Los movimientos retoman los diversos estados de ánimo que aparecen y desaparecen en el Allegro non troppo inicial.

De las piezas de música de cámara de Brahms, las que incluyen el piano aprovechan la potencia, el registro y el contraste del instrumento con las cuerdas, un trío siempre bien definido y equilibrado por el trío, aunque el piano parecía marcar e indicar cada entrada.
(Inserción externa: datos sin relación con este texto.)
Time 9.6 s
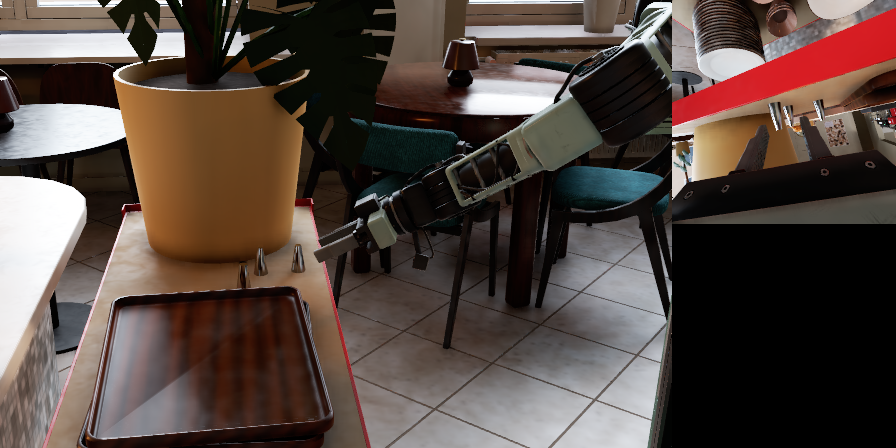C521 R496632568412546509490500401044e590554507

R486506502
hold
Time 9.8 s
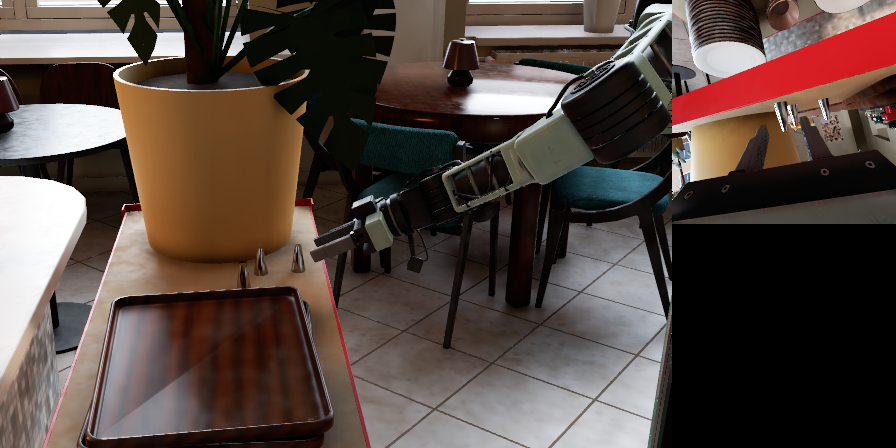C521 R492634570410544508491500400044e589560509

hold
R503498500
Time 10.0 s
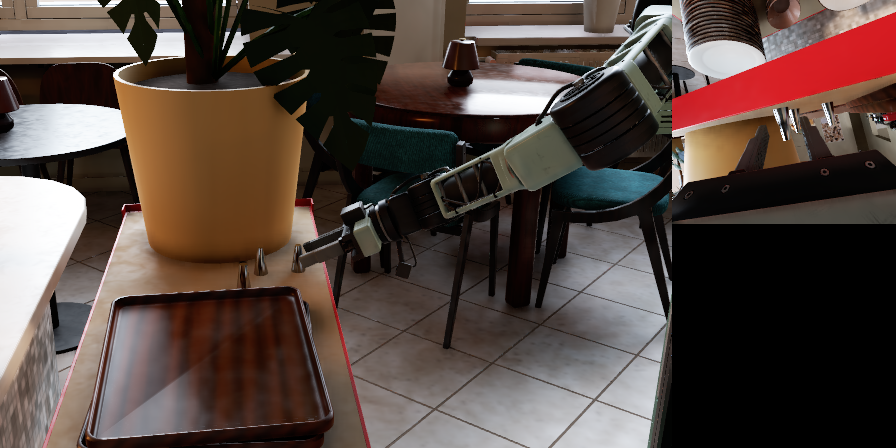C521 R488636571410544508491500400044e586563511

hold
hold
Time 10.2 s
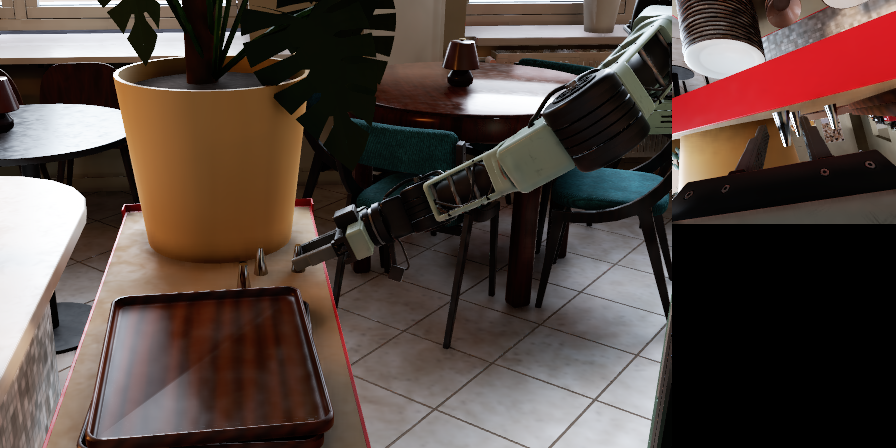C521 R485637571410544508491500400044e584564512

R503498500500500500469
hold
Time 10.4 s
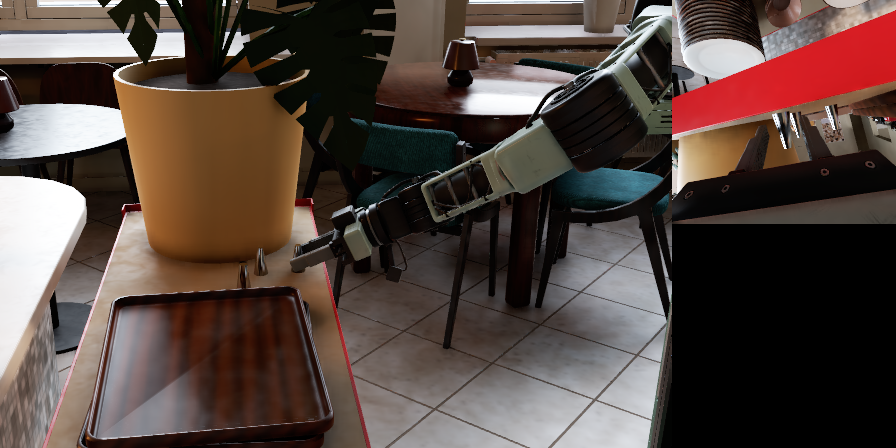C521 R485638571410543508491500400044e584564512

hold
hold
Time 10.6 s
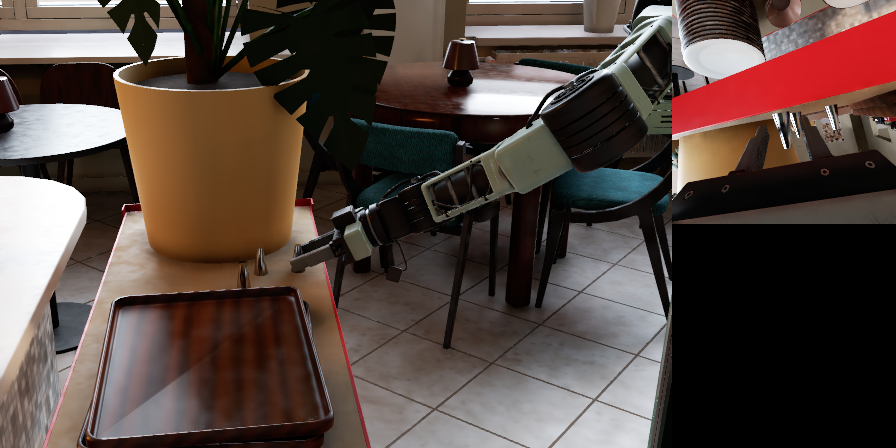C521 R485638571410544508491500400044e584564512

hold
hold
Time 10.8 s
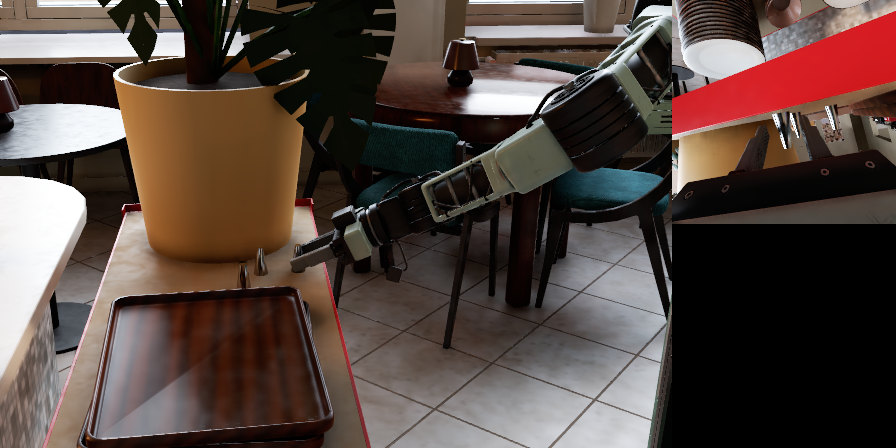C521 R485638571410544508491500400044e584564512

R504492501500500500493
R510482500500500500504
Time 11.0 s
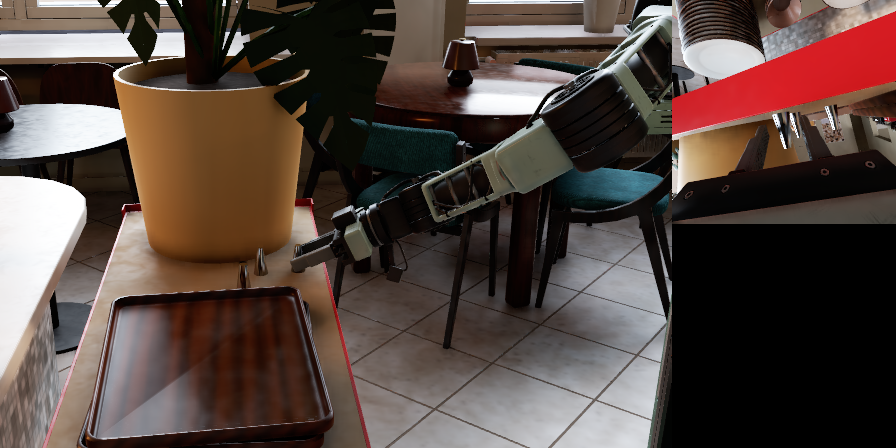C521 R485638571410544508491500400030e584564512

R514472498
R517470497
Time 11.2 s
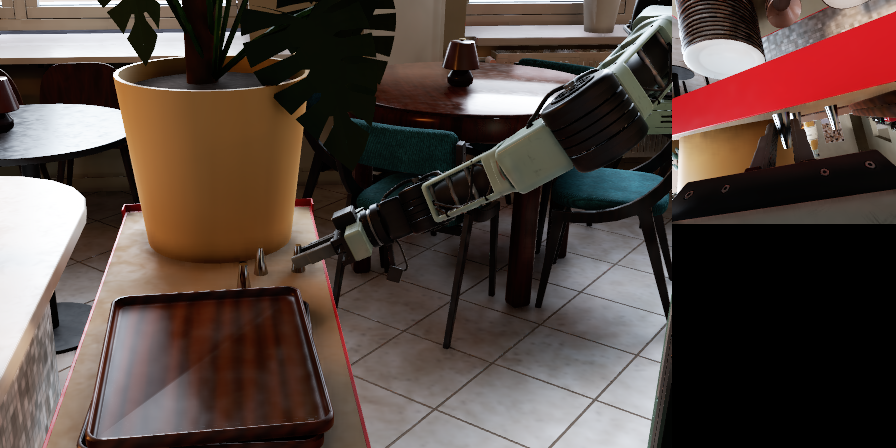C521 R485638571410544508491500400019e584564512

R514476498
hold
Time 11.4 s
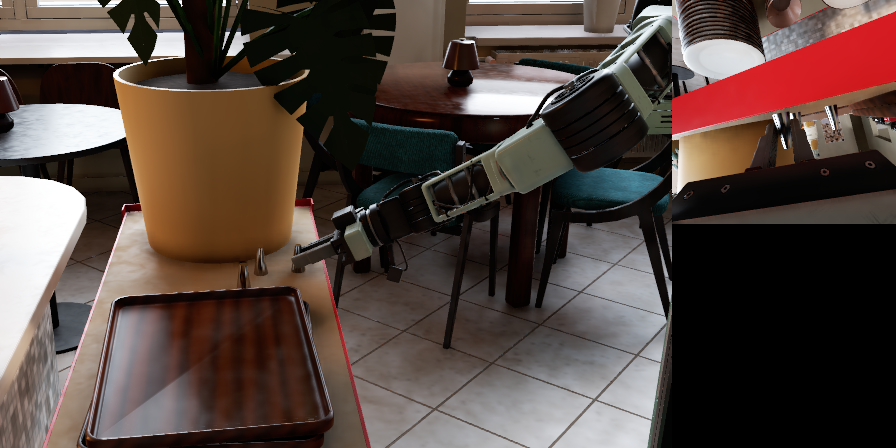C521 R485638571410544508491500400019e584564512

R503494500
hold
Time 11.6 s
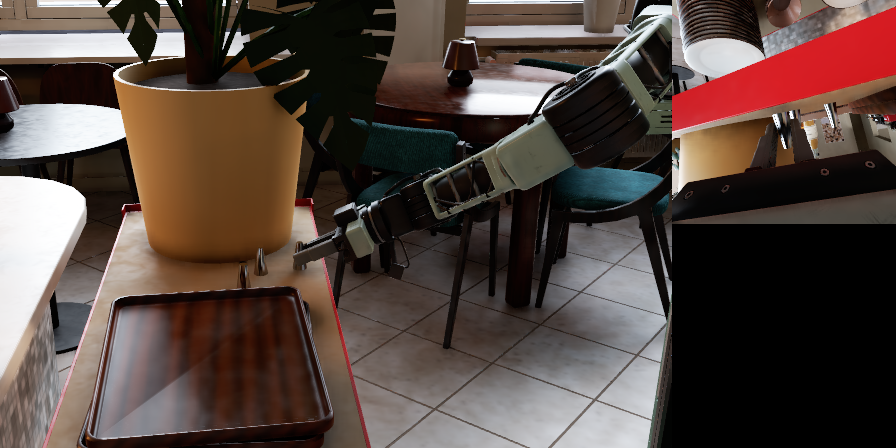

En el Scherzo empujaría al conjunto desde el comienzo hasta el enérgico final, enfatizando el espacio más introspectivo del tierno Andante, donde el piano desempeña un papel amable apoyando unas cuerdas cálidas y bien legati junto al uso decorativo del pizzicato. Si el violín toma la iniciativa en el Finale, el Allegro comodo (sólo de calificativo) comienza con un motivo aparentemente sencillo mientras por debajo será el piano quien transmite la energía, con  Brahms aprovechando las posibilidades de intercambio animado con las cuerdas frotadas. El patrón reiterado nos recuerda el motivo que Beethoven usa en su quinta sinfonía (bautizada como «del destino»), otro acto de amor, pérdida inspiradora y respeto hacia el admirado sordo genial. Los pasajes de tema lírico empujan hacia un final  bullicioso e impresionante.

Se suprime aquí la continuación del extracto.